Tuesday, February 22, 2011

The glass half-full


Believe it or not we are less than one month away from spring, my favorite season of the year. Time moves by so fast that we barely get settled in one season when the next one is right upon us. I suppose that is a good thing because when it is either too hot or too cold you usually don’t have all that long to wait before things change.

Perhaps it is only my imagination but does it seem like it is hotter for longer periods of time than it is warm and pleasant?

In Southern California we have longer periods when the weather is mild or average, but our memories seem to hold on to the hotter and unpleasant days longer than those that are average.

When you think about it our weather doesn’t often get hot around here until July and it cools back down right around Halloween. Our hot months are usually from July, August, September, and October. November can have a few warm days, but they are not sustained for the entire month.

Consequently we have about four hot months and the rest of them are rather average so why is it that we hold on to the memories of the hot unpleasant days that are in a minority instead of the average ones that comprise the majority?

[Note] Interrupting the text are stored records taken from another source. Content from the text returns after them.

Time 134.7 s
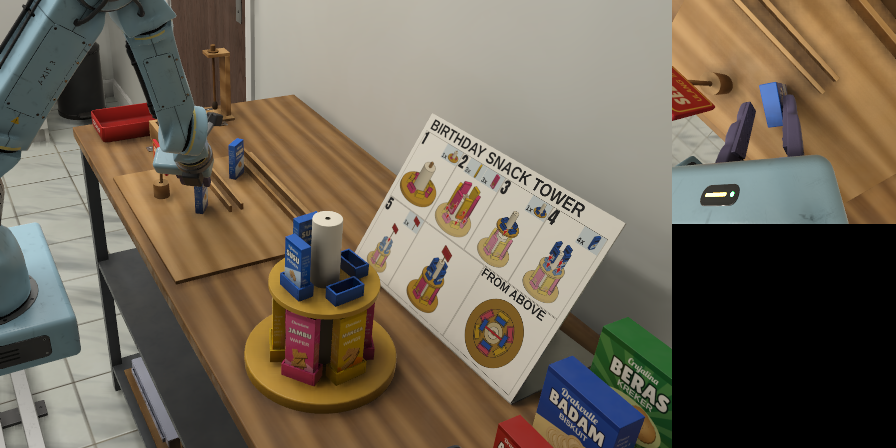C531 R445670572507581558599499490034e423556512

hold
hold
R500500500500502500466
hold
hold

Obviously there are different weather patterns around the globe that aren’t like those of Southern California but the point I was making was not as much about the climate as much as it was about the things we choose to store in our memory banks.

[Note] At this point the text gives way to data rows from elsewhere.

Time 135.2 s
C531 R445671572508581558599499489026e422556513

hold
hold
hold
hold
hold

As far as our memories are concerned we tend to hold on to the bad ones perhaps longer than the great ones. We could have had just one bad day in a week but we were willing to classify that as a bad week when there were six other days that were routine. Why don’t the average days get as much recognition?

Are we being programmed to dwell upon negativity over things that are positive? When you think about the overall population, most people are decent and hard-working people, but only the really bad minority of citizens seem to capture the spotlight.  I suppose that's what is meant by "news", something different, otherwise every day would be a boring procession of sameness.

Millions of cars go back and forth daily all times of day and night, but only the few accidents are recorded in the news while the average days of calmness go unnoticed.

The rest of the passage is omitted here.